The sight of the women gyrating freely to the jankanu and punta music is compelling. One cruiser in her sixties covers a nervous smile with her brochure while a man wearing a matching windbreaker flushes from pasty to ruddy in the space between drumbeats. “Reminds me of ah, some tribes I’ve seen in Nigeria and West Africa,” comments the cruise director woodenly.
After several minutes, visitors file past cooking and crafts demonstrations before inspecting the gift shop and reboarding their air-conditioned caravan for a tour of Punta Gorda. An unscientific survey indicates that only one in five is brave enough to try the fresh, crispy cassava bread.
As the first group leaves, another shiny van pulls up outside. Looking younger than his 40 years, Leiba folds his arms and leans against a stout support pole, relaxing for the first time this morning. The Yubu center is a partnership between expat entrepreneurs and local residents, and nearly 300 tourists will pass through today to sample unique aspects of Garifuna culture. It’s Leiba’s job to make sure things run smoothly; insect control is but one brushstroke in the Big Picture.
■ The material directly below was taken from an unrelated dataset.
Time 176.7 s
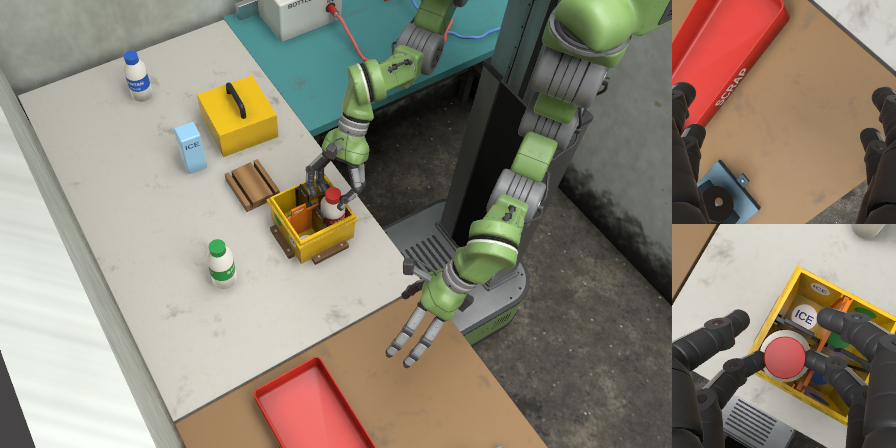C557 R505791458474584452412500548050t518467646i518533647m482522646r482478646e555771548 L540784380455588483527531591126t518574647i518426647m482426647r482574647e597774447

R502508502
Leiba, like most of the 2,000 residents of Punta Gorda, is descended from Afro-Caribbeans stranded on Roatan by British colonialists. Also known as Garifuna, this group traces back to captive Africans who swam ashore after a shipwreck near St. Vincent and assimilated with local Arawak Indians. In short order, these kalipuna, or “cassava eaters,” grew to dominate the region. In 1793, Leiba’s forebears were the first indigenous group in the Caribbean to compel the British to sign a treaty recognizing their sovereignty. This uneasy peace endured until 1795.
“They could not keep us under control,” Leiba says with a bright smile. “Garifuna had their own language, and the British could not understand what we were saying and thinking.” After killing leader Joseph Chatoyer, the British rounded up approximately 5,000 of the darkest-skinned “Black Caribs” and put them aboard ships bound for Roatan, a few hundred miles west. Only 2,000 survived the voyage.
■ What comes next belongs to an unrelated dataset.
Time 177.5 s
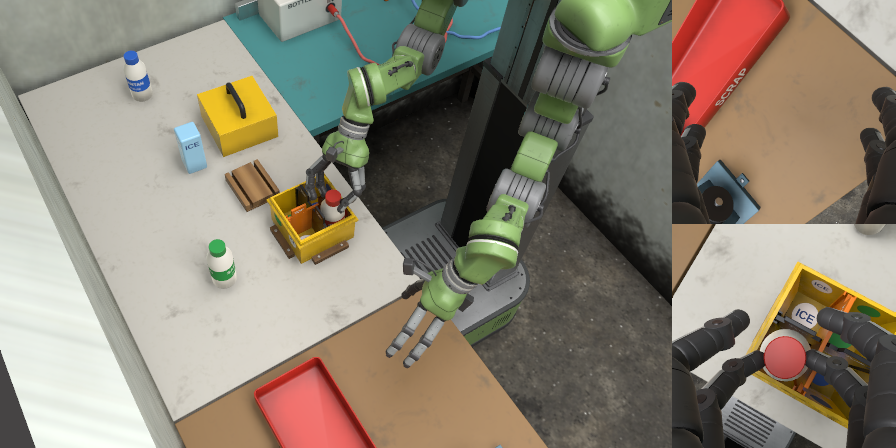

Food shortages and poor living conditions made island life hard, leading many Garifuna to petition Spanish authorities for permission to sail to the Honduran mainland. In need of cheap labor, the Honduran governor was only too happy to approve. Even today, Garifuna leave Roatan to make a living. Says Leiba, “we have people that live off of fishing, there are people that work in an office, and then guys that go to sea – a lot of captains, mates and officers work overseas. That’s how we maintain – people that live in other countries helping the community.”
“The Garifuna people have never been slaves,” Leiba attests. “Never. They’ve been warriors, and peaceful at the same time. We’ve been united together and we’re going to fight together.” Today, their battle is for a slice of Roatan’s development pie. Roatan is in the early phase of a boom that is reshaping the island.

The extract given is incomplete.